25. The method of claim 20, wherein the determining of a localized loss function for a pixel in at least one of the source style image and the source content image comprises:

determining a group of neighbor pixels for a pixel in the source content image using the image synthesis system;

determining a group of corresponding pixels in the source style image associated with the group of neighbor pixels in the source content image wherein each of the group of corresponding pixels corresponds to one of the group of neighbor pixels and includes the pixel using the image synthesis system; and

determining a local loss function for the group of corresponding pixels using the image synthesis system.

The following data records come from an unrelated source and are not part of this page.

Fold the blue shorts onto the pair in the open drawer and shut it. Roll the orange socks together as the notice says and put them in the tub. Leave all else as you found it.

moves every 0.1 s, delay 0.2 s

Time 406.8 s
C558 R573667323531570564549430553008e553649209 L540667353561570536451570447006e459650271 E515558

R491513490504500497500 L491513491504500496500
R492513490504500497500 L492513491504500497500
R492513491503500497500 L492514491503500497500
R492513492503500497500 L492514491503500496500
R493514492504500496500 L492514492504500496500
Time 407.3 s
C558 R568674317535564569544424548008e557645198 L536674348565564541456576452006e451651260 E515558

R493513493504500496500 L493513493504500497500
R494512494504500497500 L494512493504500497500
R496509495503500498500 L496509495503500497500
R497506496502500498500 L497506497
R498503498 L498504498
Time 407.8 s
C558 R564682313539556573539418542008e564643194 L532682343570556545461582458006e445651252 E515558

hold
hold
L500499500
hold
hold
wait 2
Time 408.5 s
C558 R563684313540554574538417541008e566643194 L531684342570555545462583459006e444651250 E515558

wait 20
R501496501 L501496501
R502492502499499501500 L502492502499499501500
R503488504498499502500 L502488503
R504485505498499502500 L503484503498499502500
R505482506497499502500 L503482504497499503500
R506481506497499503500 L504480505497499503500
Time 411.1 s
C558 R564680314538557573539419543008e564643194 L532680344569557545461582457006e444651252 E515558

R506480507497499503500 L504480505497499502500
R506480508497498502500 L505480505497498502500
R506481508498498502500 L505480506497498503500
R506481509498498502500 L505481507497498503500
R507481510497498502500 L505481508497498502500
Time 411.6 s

26. The method of claim 20, wherein the determining of a localized loss function for a pixel in at least one of the source style image and the source content image comprises:

determining a global content loss function for the source content image from the pixels of the source content image using the image synthesis system;

determining a weight for the pixel indicating a contribution to a structure in the source content image using the image synthesis system; and

applying the weight to the global content loss function to determine the localized loss function for the pixel using the image synthesis system.

27. The method of claim 26, wherein the weight is determined based upon a Laplacian Pyramid of black and white versions of the source content image.

28. The method of claim 20, wherein a first localized loss function is determined for a pixel in the source content image and a second localized loss function is determined for a corresponding pixel in the source style image.

29. The method of claim 28, wherein the optimizing uses the first localized loss function for the pixel in the source content image as the content loss function and the second localized loss function of the pixel in the source style image as the style loss function.

30. The method of claim 20, wherein the optimizing is performed to minimize to a loss function that includes at least one of the content loss function, a style loss function, and a histogram loss function.